For most eukaryotic species, the centromere is comprised of millions of base pairs of tandemly repeated
deoxyribonucleic acid (DNA)
sequences. Centromere function is broadly conserved across eukaryotic phyla, yet centromere DNA presents several unique conundrums for biologists, further complicated by the challenges in studying highly repeated regions of complex genomes. Contrary to the expectation that centromeric sequences would be constrained to maintain centromere function across species, these sequences are among the most rapidly evolving sequences in any given genome. This discordance between functional constraint and sequence divergence, termed the ‘centromere paradox’, appears to defy basic laws of Mendelian inheritance. Multiple genetic mechanisms have been proposed to explain centromeric DNA complexity and rapid evolutionary divergence, taking into consideration the unique chromosome architecture and dynamics of the centromere during both mitosis and meiosis. Stochastic processes affecting sequence evolution and the selective constraint necessary for centromere protein recognition are balanced in an ongoing conflict that ultimately manifests as rapid centromere DNA evolution.
Key Concepts:
Loss of centromere function does not equate to loss of centromere sequence. Conversely, centromere sequences do not strictly demarcate a functional centromere.
The constitution of centromeric satellite DNAs across species differs not only in sequence, but also in the repeat unit length, abundance of the repeat unit and the complexity of the genomic structure of multiple repeat units.
The more commonly found regional centromere is typified by a distinct, linear organisation of a given satellite repeat unit into high‐copy tandem repeats of that unit than can span megabases of DNA.
The high homology of the higher‐order satellite repeats within a centromere is consistent with their function to effectively bind centromere proteins, wherein selection may favour homogeneity to retain centromere function.

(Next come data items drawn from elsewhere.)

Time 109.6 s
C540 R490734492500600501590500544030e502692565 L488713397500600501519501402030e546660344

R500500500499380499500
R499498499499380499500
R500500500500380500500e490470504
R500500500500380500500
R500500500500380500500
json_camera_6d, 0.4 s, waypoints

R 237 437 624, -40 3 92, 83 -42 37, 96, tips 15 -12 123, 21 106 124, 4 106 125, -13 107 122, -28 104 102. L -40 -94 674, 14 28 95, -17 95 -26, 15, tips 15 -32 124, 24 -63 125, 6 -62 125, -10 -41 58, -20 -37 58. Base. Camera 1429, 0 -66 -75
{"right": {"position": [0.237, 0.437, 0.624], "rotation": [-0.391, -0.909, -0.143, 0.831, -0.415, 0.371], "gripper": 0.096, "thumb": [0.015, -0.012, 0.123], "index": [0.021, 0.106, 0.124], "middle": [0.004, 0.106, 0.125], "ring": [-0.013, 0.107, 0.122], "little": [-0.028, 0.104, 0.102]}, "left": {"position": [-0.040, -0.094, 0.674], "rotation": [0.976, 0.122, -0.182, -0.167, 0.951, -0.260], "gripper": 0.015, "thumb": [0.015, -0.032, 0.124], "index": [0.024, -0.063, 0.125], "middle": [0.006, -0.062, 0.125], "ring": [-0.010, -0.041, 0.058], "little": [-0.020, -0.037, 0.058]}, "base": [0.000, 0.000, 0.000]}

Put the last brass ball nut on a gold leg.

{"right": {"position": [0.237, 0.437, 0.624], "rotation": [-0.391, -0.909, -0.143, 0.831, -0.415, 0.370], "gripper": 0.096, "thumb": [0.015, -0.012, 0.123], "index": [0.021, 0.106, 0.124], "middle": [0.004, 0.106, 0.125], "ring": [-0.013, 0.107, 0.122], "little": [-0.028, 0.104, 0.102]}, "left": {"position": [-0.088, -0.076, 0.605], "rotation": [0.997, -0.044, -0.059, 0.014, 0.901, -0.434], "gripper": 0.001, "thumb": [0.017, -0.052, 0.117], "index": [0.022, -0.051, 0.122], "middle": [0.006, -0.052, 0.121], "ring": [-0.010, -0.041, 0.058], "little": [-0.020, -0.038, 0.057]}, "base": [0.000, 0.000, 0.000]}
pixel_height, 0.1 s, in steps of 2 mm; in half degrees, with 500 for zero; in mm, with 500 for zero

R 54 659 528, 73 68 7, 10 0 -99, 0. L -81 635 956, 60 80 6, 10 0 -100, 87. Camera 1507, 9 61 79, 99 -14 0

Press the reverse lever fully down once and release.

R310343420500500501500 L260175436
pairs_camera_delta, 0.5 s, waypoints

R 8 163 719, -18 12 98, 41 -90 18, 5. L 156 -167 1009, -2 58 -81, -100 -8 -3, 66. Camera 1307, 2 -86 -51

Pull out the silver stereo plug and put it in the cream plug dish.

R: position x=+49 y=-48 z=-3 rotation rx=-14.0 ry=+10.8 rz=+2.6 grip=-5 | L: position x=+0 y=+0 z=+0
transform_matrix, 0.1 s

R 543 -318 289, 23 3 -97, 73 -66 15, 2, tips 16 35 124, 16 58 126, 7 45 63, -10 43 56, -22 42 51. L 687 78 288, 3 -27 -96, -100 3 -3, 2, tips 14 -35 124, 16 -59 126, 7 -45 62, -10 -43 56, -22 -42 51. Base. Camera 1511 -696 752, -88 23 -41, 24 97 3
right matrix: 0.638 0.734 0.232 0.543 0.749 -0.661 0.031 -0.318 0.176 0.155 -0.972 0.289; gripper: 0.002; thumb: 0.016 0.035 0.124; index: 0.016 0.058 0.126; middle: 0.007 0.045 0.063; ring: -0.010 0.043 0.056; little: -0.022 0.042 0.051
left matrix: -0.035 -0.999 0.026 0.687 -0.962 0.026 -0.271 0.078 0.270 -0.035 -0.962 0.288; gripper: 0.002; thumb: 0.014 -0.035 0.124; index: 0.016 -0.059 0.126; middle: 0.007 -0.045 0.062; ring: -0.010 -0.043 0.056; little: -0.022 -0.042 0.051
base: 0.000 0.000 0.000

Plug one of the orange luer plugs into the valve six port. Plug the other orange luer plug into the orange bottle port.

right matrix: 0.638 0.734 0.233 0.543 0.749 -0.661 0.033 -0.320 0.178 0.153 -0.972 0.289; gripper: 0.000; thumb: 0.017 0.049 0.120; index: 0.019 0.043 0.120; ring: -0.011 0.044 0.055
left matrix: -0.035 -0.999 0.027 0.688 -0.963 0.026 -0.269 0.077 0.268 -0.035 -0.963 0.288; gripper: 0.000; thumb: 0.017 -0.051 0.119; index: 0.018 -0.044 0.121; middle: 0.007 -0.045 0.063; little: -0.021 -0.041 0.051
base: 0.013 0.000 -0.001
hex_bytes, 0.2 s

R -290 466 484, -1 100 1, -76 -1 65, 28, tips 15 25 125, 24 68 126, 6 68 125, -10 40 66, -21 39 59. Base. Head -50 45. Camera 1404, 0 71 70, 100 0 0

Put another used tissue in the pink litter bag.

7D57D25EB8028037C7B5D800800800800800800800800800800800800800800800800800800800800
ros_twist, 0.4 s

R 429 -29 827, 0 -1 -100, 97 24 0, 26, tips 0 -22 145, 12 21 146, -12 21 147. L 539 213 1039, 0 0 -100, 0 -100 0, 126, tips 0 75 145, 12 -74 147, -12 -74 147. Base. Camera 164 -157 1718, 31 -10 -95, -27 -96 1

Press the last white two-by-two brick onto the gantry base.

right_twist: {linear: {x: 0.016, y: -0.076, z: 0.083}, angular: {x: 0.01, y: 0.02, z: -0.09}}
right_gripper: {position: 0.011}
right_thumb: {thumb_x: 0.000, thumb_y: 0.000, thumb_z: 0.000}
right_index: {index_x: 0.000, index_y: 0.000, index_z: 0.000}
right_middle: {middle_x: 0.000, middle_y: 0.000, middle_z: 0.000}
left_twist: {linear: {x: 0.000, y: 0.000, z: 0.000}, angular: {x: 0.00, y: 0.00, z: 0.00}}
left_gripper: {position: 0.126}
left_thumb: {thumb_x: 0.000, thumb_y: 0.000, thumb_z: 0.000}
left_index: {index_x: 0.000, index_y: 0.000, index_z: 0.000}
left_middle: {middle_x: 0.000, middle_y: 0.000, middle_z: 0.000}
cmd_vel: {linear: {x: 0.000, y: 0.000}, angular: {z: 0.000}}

Initial forms of an active centromere do not necessarily require HOR satellite arrays, but rather such arrays evolve over evolutionary timescales following stable establishment and inheritance of a new centromere.
The process of molecular drive, involving concerted evolution and gene conversion results in the homogenisation and fixation of a given repeat variant and may lead to the convergent and concerted evolution of satellites within one species.
Genetic conflict and/or meiotic drive may be responsible for the different centromere satellite sequence suites found between species.
Centromere Drive may be responsible for the rapid divergence of functional centromeric sequences between species.
The coding sequences for two centromere proteins, CENP‐A (centromere‐specific histone H3) and CENP‐C (a centromere‐specific DNA binding protein), evolve at rates faster than expected for either neutral (unconstrained) or purifying (selectively constrained) evolution in many species.
Mobile elements can impact the rate at which satellites are derived, expand, contract and homogenise within a species.